ファム・グエン・クイ医師が患者を診察している。写真:著者提供
TITPの脆弱性
日本の主要な政策の一つは、技能実習制度(TITP)です。これは、アジア14カ国の人々が日本で培った技術・技能を学び、移転することで母国の発展に貢献する機会を創出することを目的としています。この制度では、ベトナム人実習生が全体の50%以上を占めています。
しかし、現実には、多くのベトナム人実習生が、特に食品加工や電気機器組立といった製造業において、人手不足の「穴埋め」として働いているのが現状です。日本全国、特に地方の多くの中小企業が、真の意味での技術移転ではなく、安価な労働力として技能実習生を採用しているため、こうした状況は厳しく批判されています。

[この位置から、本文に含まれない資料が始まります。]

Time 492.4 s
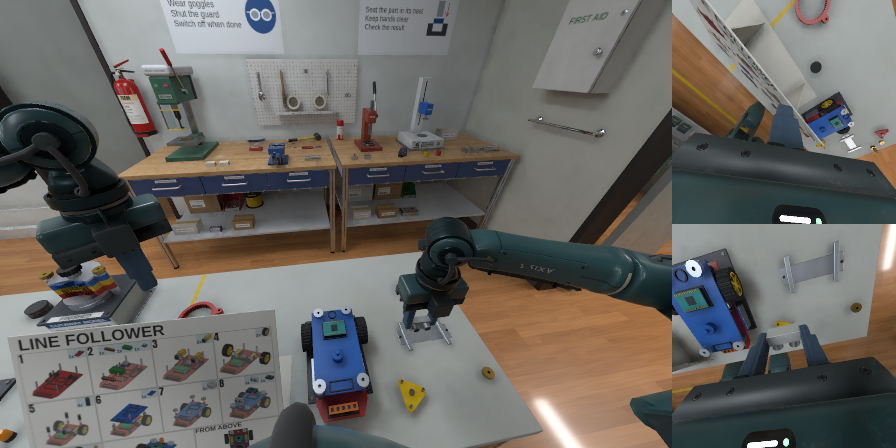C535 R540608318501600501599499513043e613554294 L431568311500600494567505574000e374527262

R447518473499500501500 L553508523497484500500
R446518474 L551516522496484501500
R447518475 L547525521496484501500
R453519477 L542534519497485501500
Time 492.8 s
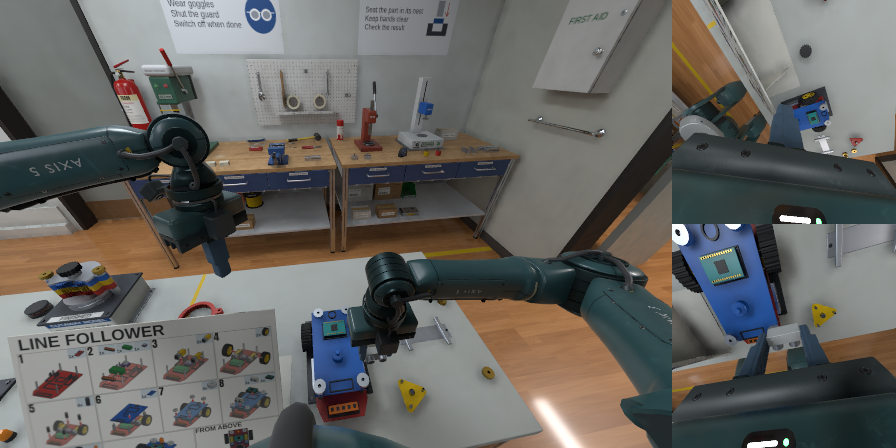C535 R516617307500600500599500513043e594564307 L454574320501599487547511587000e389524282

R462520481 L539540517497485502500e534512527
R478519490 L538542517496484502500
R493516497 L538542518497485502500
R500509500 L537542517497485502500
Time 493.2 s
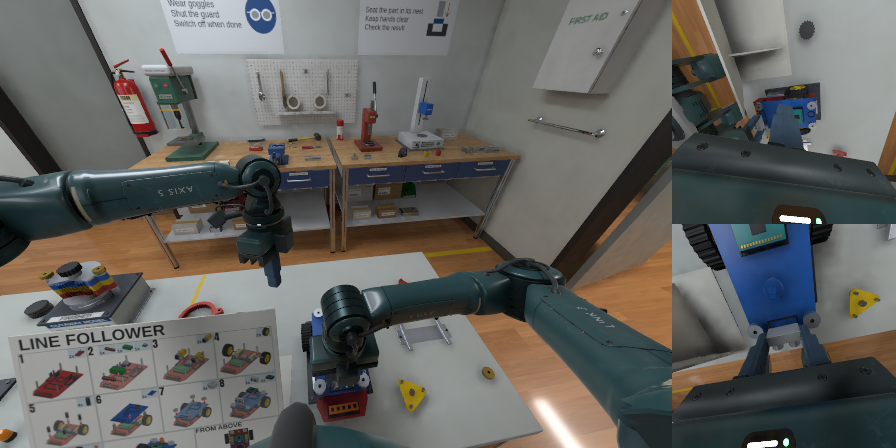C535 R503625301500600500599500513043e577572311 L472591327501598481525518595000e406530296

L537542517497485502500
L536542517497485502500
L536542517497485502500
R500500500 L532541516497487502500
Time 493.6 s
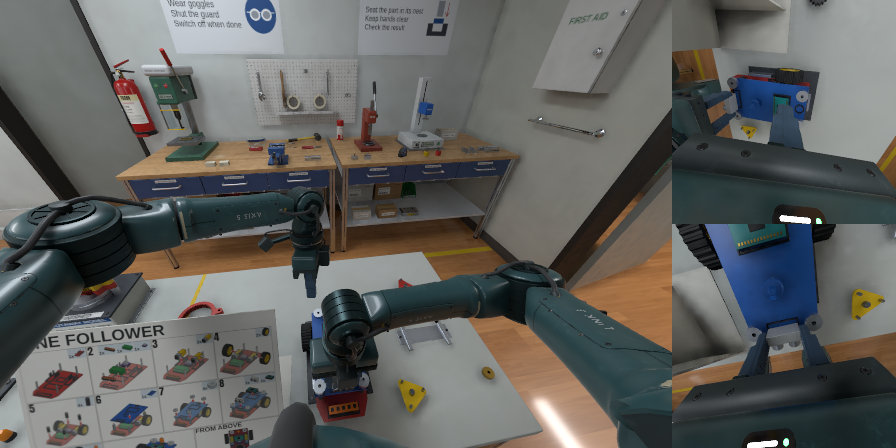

さらに、2017年の統計によると、技能実習生を受け入れている事業所の65%は小規模事業者(従業員19人未満)です。日本の法律では、このような事業所には医療従事者の配置が義務付けられておらず、健康問題が発生した場合の発見や対応が遅れる可能性が懸念されます。
(*)著者は京都市立中央病院と京都大学に勤務しています。また、コミュニティ医療機構と日本結核対策ネットワークの共同設立者でもあります。